Ironically, outing a CIA operative is a felony offense because George H.W. Bush worked tirelessly to make it one. In fact, as Atrios points out, GHWB said of this kind of offense (on 26-Apr-1999) —

Even though I’m a tranquil guy now at this stage of my life, I have nothing but contempt and anger for those who betray the trust by exposing the name of our sources. They are, in my view, the most insidious, of traitors.

[Much quality linkage provided by Jeanne at Body and Soul]


2003-09-30 update: William Rivers Pitt takes no prisoners in his review and assessment of what’s going on in TomPaine.com essay The Most Insidious of Traitors (also archived at Truthout).

2003-10-01 update: On yesterday’s Newshour with Jim Lehrer, former undercover CIA analyst Larry Johnson says —

Let’s be very clear about what happened. This is not an alleged abuse. This is a confirmed abuse. I worked with this woman. She started training with me. She has been undercover for three decades, she is not as Bob Novak suggested a CIA analyst. …

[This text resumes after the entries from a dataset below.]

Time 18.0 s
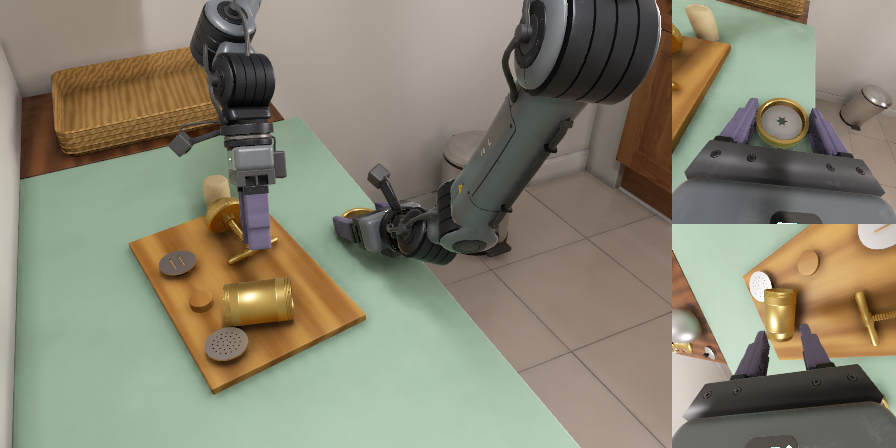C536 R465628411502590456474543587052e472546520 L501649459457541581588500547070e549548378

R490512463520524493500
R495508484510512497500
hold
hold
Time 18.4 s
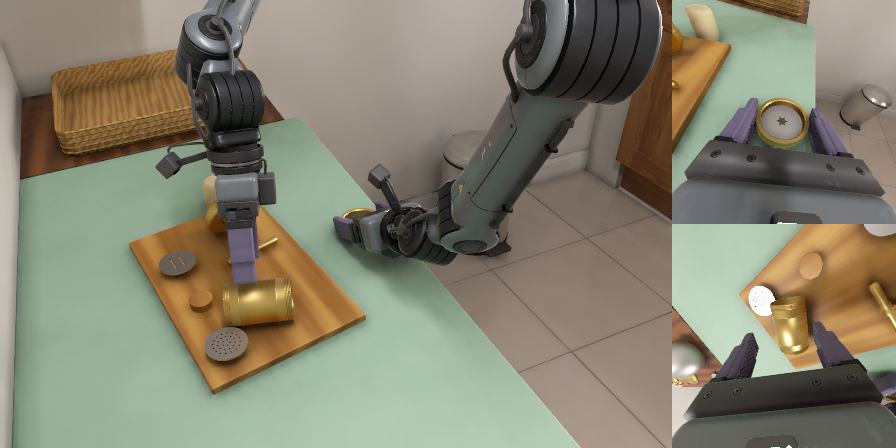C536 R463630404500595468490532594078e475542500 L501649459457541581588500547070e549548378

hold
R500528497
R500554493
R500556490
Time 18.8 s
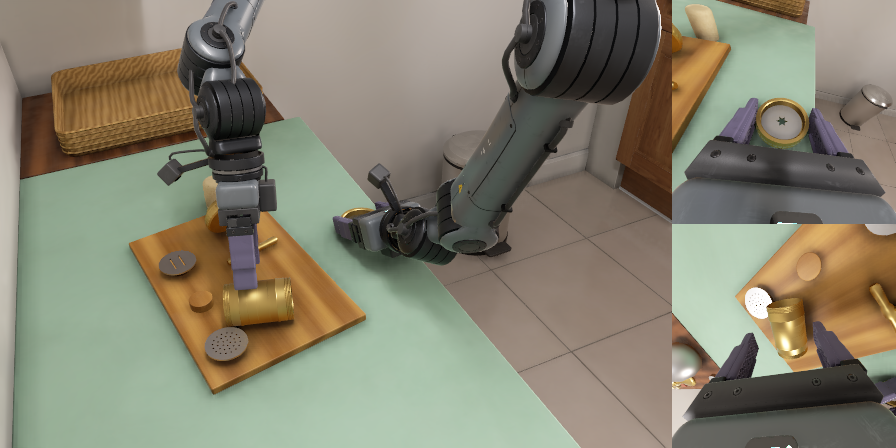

So the fact that she’s been undercover for three decades and that has been divulged is outrageous because she was put undercover for certain reasons. One, she works in an area where people she meets with overseas could be compromised. When you start tracing back who she met with, even people who innocently met with her, who are not involved in CIA operations, could be compromised. For these journalists to argue that this is no big deal and if I hear another Republican operative suggesting that well, this was just an analyst fine, let them go undercover. …

This is not about partisan politics. This is about a betrayal, a political smear of an individual with no relevance to the story. Publishing her name in that story added nothing to it. His entire intent was correctly as Ambassador Wilson noted: to intimidate, to suggest that there was some impropriety that somehow his wife was in a decision making position to influence his ability to go over and savage a stupid policy, an erroneous policy and frankly, what was a false policy of suggesting that there were nuclear material in Iraq that required this war. This was about a political attack. To pretend that it’s something else and to get into this parsing of words, I tell you, it sickens me to be a Republican to see this.